What Is Time-Series Data?

Time-series data is a set of data points associated with time stamps. That means they’re collected over regular time intervals. In turn, they enable you to track changes over time, milliseconds, days, and years. It records each and every change to the system, but it doesn’t just include time as a metric. Instead, time is a fundamental component that helps you analyze data. The derived actionable insights also enable you to measure and analyze change.

Now, let’s talk about why it’s important to monitor your Kubernetes environment.

Why Use Prometheus for Kubernetes Monitoring?

Kubernetes is a complex and dynamic system with a busy production environment, so it needs monitoring strategies and tools. You also need to choose tools with advanced capabilities. That’s where Prometheus comes in. It’s an application built for monitoring cloud-native environments with heavy workloads.

Check out these 5 reasons why Prometheus fits Kubernetes monitoring like a glove.

1. Service Discovery

Since Prometheus has a pull model, it systematically scrapes your targets. That way, your applications don’t have to fret about emitting data. Its servers also have various methods that auto-discover targets to scrape. At that, you can configure some Prometheus servers to filter and match container metadata.

2. Multidimensional Data Model

In the same way Kubernetes uses labels to organize infrastructure metadata, Prometheus uses key-value pairs. That means it can collect and analyze Kubernetes’ time-series data accurately.

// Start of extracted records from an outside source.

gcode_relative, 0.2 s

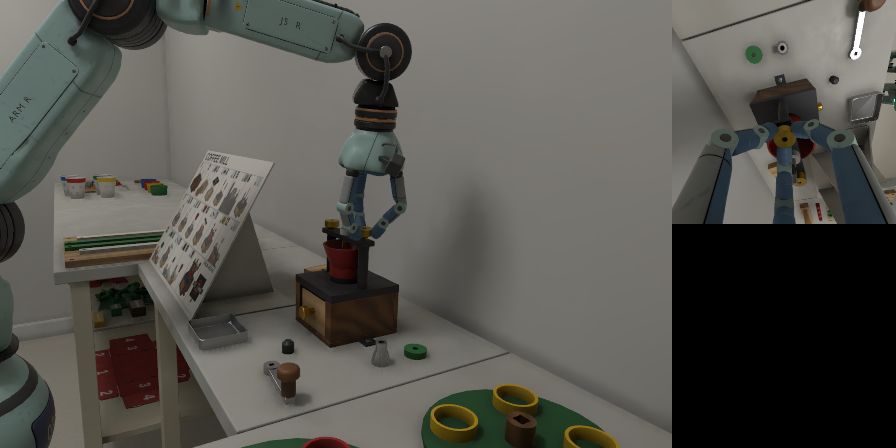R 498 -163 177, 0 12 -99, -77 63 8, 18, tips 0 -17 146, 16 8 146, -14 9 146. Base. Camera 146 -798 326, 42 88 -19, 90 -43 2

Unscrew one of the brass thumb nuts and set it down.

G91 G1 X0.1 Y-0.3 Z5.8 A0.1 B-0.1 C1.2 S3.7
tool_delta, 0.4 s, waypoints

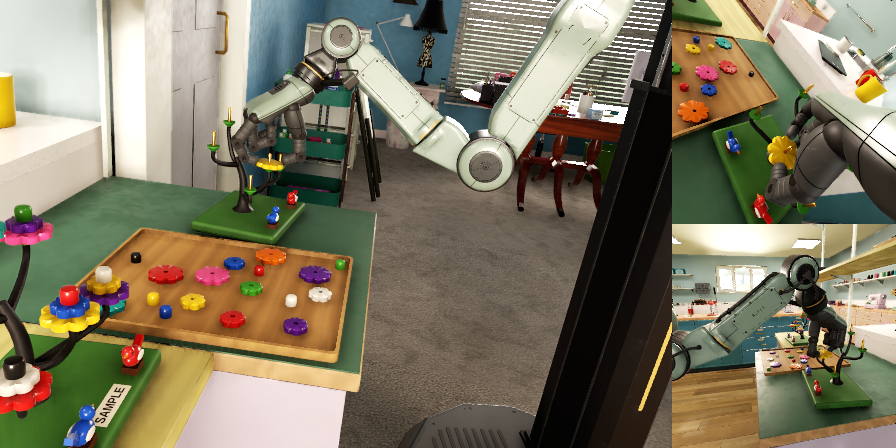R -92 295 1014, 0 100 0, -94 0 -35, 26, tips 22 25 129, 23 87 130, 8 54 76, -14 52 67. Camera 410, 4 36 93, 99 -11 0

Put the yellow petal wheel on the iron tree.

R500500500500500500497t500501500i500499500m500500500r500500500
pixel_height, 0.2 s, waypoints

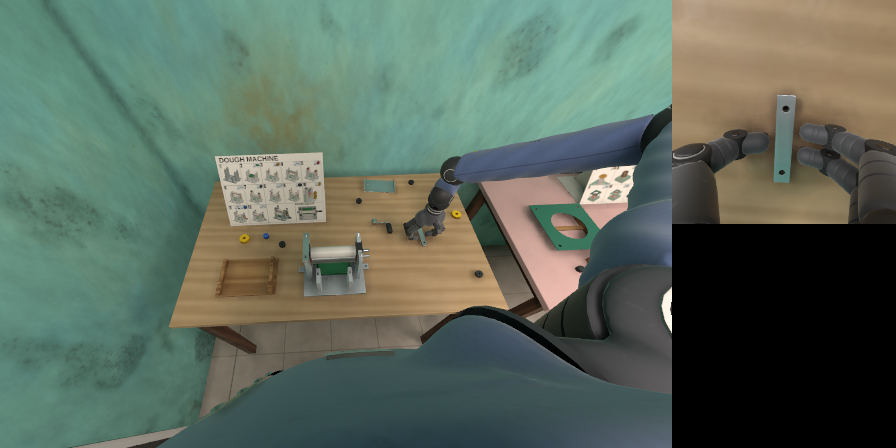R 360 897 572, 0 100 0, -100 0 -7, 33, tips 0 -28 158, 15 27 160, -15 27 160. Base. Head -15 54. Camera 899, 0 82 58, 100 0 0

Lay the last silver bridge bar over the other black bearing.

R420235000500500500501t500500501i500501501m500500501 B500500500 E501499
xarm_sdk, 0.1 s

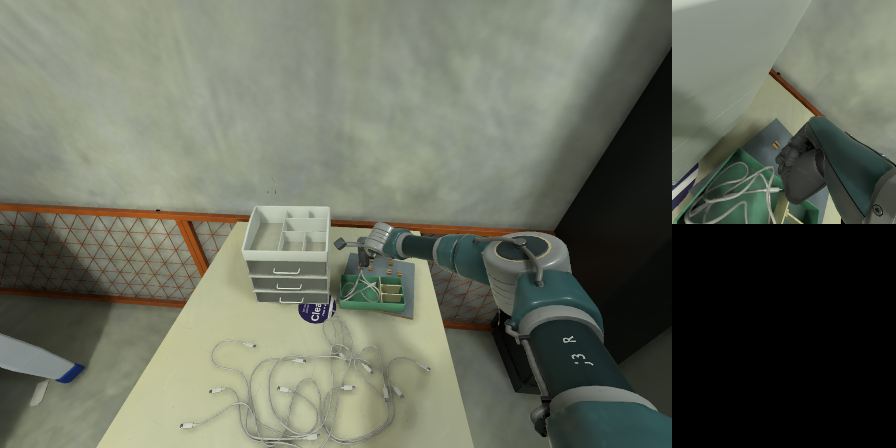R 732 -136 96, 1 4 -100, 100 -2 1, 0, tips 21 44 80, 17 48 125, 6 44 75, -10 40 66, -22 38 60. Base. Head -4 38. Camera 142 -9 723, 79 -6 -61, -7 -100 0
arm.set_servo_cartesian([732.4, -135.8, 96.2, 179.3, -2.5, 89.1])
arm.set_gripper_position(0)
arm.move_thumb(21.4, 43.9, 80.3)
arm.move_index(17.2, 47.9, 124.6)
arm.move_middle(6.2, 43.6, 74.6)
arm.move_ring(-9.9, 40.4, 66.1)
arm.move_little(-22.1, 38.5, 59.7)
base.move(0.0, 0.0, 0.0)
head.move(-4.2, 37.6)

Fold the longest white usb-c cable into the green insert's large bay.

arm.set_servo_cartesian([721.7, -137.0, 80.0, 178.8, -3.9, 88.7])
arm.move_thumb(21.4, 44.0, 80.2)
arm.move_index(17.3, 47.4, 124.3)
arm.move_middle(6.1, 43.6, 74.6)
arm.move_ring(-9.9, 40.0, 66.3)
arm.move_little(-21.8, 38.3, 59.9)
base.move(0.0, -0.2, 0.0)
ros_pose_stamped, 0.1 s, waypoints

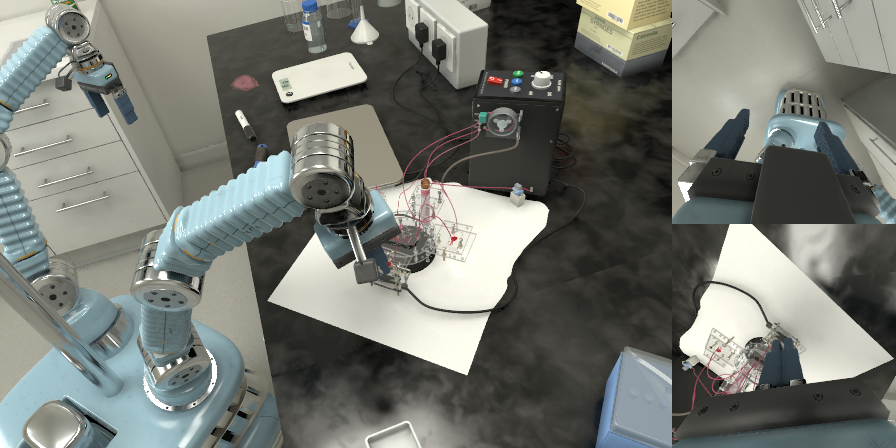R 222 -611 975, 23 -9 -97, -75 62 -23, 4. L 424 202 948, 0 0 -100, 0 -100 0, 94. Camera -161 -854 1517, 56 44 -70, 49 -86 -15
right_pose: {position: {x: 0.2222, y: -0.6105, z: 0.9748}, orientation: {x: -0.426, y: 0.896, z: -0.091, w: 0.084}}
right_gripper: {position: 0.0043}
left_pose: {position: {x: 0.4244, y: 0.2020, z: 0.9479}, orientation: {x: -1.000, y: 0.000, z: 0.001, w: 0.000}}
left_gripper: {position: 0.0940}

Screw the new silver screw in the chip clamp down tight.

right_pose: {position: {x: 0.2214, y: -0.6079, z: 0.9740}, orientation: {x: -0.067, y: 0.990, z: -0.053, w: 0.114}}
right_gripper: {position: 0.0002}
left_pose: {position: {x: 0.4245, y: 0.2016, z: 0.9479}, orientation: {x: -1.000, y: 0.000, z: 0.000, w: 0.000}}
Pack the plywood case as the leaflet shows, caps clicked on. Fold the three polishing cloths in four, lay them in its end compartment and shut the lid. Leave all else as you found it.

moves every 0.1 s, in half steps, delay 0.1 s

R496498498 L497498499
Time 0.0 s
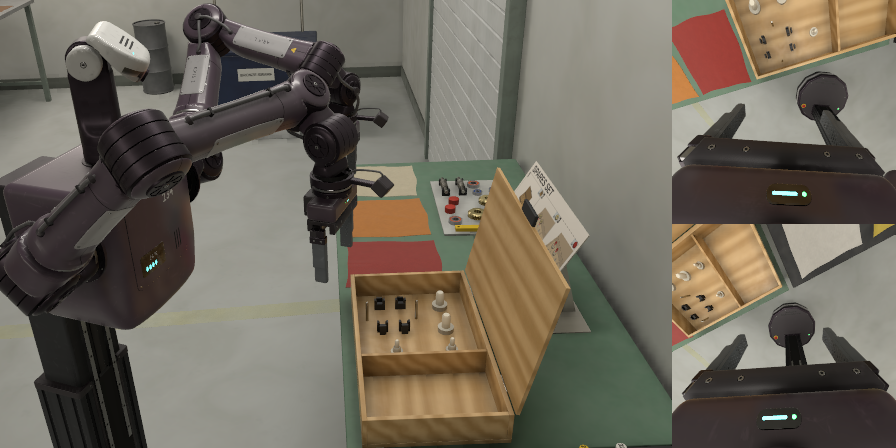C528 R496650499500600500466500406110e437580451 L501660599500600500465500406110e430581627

3. Modular and Highly Available Components

A composable service carries out alerting, graphical visualization, metric collection, and more. Each of these services helps support redundancy and sharding. That way, you ensure you’re always receiving the proper alerts.

4. Accessible Format

Prometheus has a simple way of exposing its metrics. It’s also self-explanatory, so you can read it yourself. The metrics can be published via a standard HTTP transport, and you can use your web browser to verify if the metrics are correctly exposed.

5. Prometheus Is Free

It’s completely free, so it doesn’t just have a ‘free-tier’. That means you can benefit from this powerful asset to enhance your business, without much worry.

Basics of Monitoring Kubernetes with Prometheus

Infographic of changing numbers and progressive graphs — Keeping track of performance.

Let’s neatly wrap up how Prometheus functions.

First, Prometheus discovers targets to scrape from using Kubernetes Service Discovery. Then, it sends an HTTP request–a scrape–according to the configuration defined in the deployment file. The response to this is then stored and broken up in storage, which is a custom database on the server. This storage also contains the metrics for the scrape request itself. Now, you need to properly expose and configure this data.

Prometheus also collects application metrics and metrics related to Kubernetes services, orchestration status, and nodes. Then, a node exporter exposes host-related metrics, like CPU usage, memory, disk space, network, and bandwidth. Now, kube-state-metrics exposes the orchestration and cluster-level metrics, like pod metrics, deployments, etc. Lastly, the embedded cAdvisor exporter can expose cgroups metrics.

At this point, you can access the collected data using PromQL, which you can also configure to trigger alerts. I also suggest you export the collected metrics into graphical interfaces like Grafana. In turn, that can pull metrics from multiple servers to display dashboards and panels. The AlertManager sets up the gateways to deliver and manage alert notifications and grouping.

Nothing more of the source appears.